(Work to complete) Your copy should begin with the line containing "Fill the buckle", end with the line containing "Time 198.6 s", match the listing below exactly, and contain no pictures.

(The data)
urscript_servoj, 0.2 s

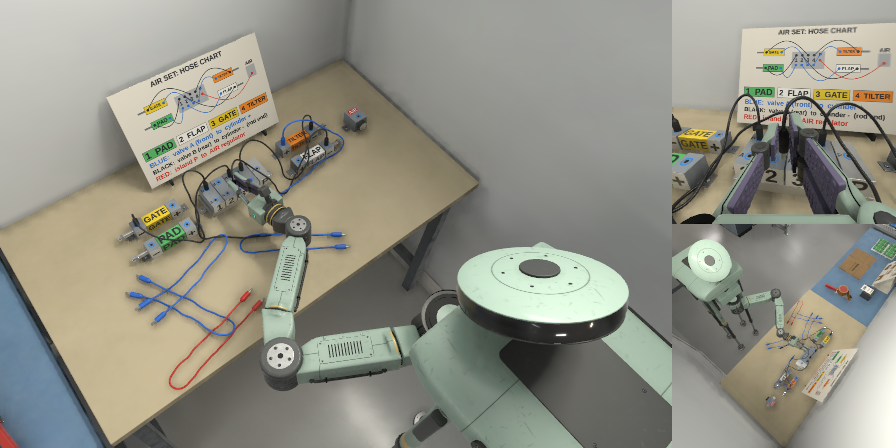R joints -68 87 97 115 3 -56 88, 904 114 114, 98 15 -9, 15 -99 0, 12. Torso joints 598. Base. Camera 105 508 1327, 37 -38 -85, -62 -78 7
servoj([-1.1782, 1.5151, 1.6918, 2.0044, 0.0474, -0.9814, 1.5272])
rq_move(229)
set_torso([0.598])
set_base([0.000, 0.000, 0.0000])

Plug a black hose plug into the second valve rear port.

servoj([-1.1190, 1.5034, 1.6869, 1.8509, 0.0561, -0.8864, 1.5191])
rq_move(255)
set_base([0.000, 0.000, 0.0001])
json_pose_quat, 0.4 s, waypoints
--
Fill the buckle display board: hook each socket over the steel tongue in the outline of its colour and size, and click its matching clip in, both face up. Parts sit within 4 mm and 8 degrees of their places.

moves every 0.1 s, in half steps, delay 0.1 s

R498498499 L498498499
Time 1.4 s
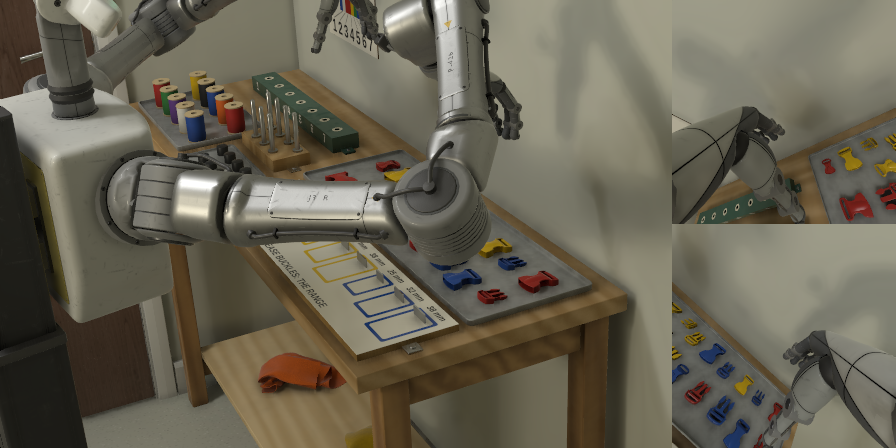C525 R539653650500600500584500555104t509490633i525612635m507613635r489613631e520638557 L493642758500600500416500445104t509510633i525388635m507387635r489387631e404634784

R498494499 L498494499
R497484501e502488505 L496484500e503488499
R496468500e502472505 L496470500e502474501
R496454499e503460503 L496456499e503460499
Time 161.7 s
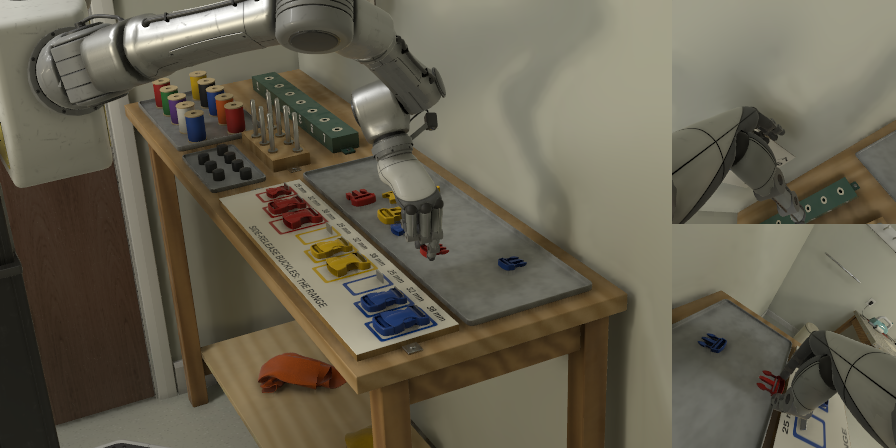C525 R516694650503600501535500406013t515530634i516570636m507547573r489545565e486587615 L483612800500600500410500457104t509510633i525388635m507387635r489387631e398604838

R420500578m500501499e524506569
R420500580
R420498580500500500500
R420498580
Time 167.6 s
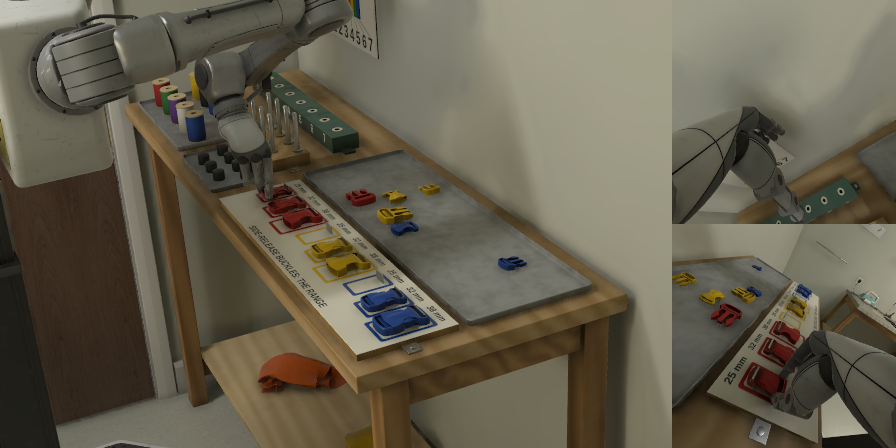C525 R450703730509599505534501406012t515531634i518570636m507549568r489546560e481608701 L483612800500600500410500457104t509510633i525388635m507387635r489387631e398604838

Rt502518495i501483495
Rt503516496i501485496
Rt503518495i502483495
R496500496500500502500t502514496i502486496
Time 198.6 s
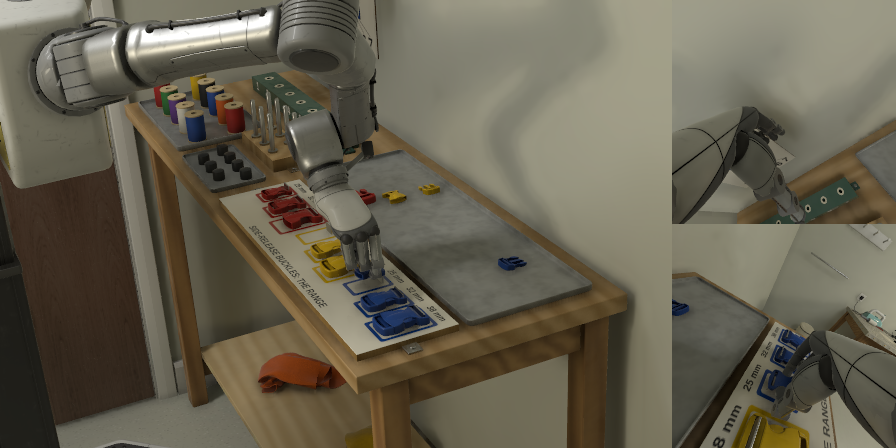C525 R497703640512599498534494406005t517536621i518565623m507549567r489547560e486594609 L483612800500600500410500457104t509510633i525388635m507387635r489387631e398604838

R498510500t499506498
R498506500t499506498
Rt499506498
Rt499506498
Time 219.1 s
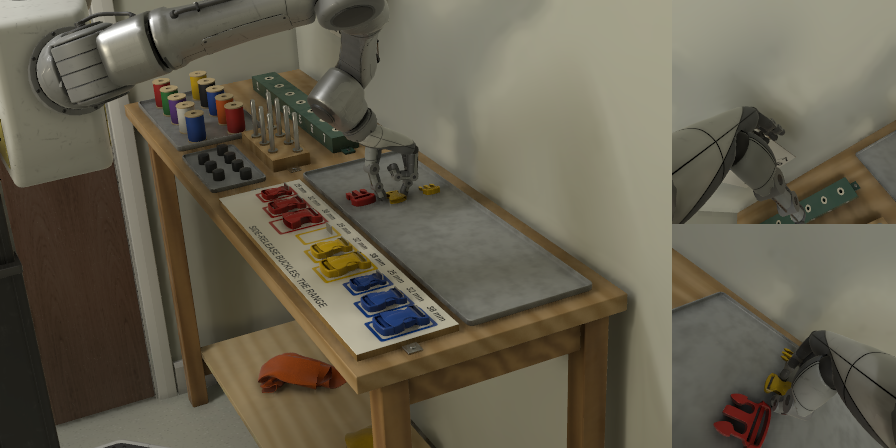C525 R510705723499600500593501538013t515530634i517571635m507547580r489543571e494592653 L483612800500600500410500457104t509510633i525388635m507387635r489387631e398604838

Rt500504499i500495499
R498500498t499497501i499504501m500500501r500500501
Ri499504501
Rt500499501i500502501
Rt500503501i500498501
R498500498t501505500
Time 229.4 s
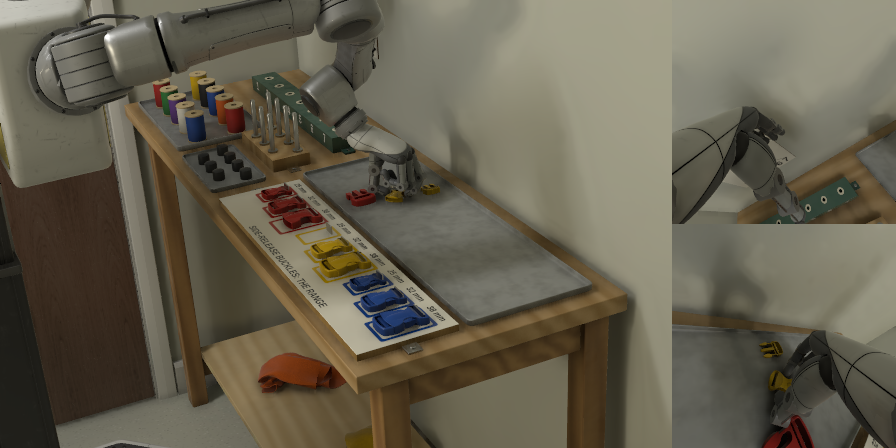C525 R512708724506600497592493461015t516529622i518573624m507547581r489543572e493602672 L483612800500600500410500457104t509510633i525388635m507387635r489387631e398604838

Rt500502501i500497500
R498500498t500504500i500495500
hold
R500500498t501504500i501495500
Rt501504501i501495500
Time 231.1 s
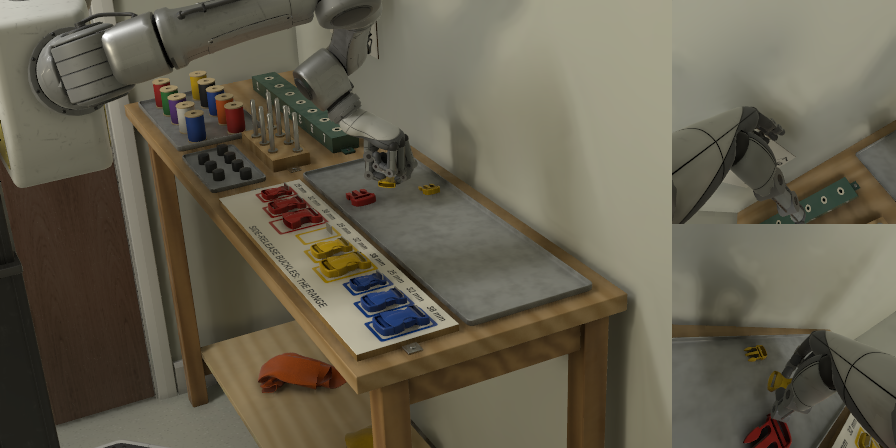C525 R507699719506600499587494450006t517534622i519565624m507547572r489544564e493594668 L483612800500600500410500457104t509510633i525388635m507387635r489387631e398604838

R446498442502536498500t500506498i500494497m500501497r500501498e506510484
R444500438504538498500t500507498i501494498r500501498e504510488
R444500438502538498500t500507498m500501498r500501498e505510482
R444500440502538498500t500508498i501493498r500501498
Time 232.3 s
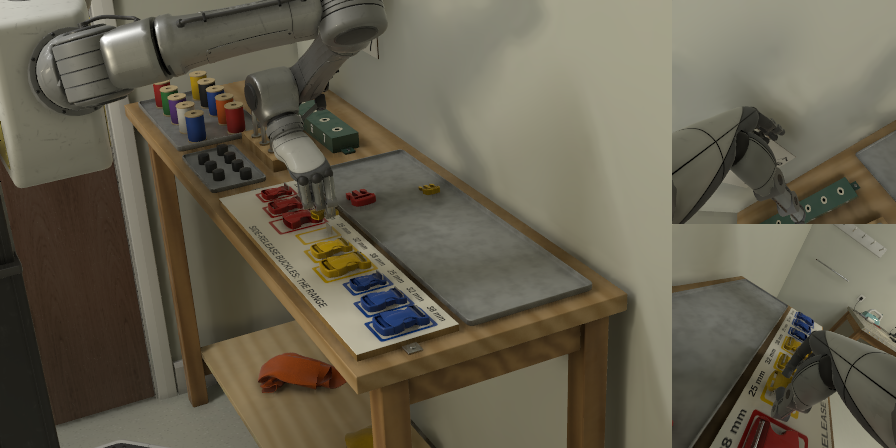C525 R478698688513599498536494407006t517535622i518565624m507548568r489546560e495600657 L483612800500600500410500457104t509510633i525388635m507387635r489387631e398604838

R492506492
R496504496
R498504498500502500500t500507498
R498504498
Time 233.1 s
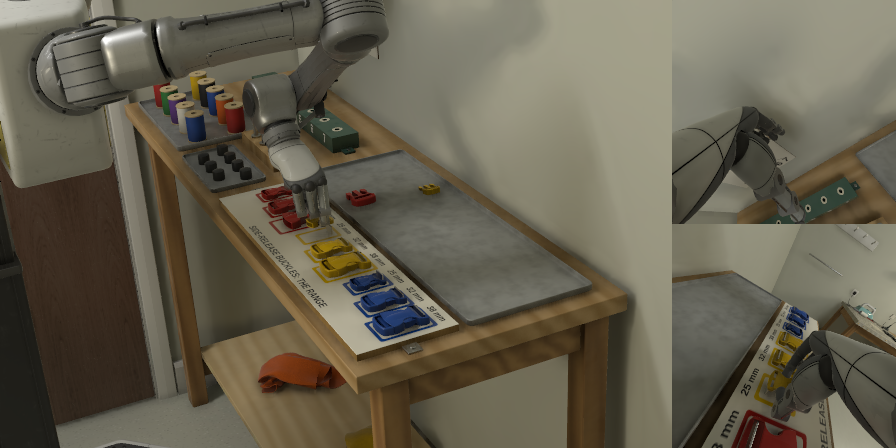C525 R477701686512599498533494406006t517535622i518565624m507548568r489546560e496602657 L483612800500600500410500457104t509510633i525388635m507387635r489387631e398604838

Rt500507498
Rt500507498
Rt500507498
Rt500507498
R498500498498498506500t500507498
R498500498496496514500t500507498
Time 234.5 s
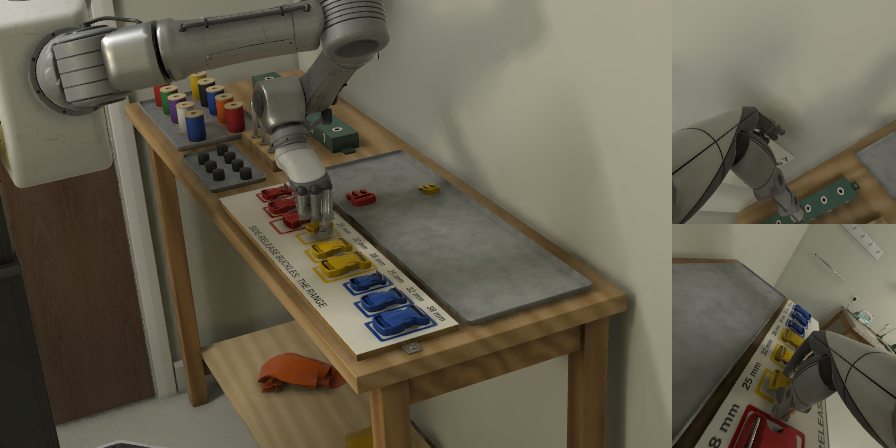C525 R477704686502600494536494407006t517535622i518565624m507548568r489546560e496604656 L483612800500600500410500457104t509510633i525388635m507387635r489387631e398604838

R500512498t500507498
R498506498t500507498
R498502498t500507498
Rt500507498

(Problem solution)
Fill the buckle display board: hook each socket over the steel tongue in the outline of its colour and size, and click its matching clip in, both face up. Parts sit within 4 mm and 8 degrees of their places.

moves every 0.1 s, in half steps, delay 0.1 s

R498498499 L498498499
Time 1.4 s
C525 R539653650500600500584500555104t509490633i525612635m507613635r489613631e520638557 L493642758500600500416500445104t509510633i525388635m507387635r489387631e404634784

R498494499 L498494499
R497484501e502488505 L496484500e503488499
R496468500e502472505 L496470500e502474501
R496454499e503460503 L496456499e503460499
Time 161.7 s
C525 R516694650503600501535500406013t515530634i516570636m507547573r489545565e486587615 L483612800500600500410500457104t509510633i525388635m507387635r489387631e398604838

R420500578m500501499e524506569
R420500580
R420498580500500500500
R420498580
Time 167.6 s
C525 R450703730509599505534501406012t515531634i518570636m507549568r489546560e481608701 L483612800500600500410500457104t509510633i525388635m507387635r489387631e398604838

Rt502518495i501483495
Rt503516496i501485496
Rt503518495i502483495
R496500496500500502500t502514496i502486496
Time 198.6 s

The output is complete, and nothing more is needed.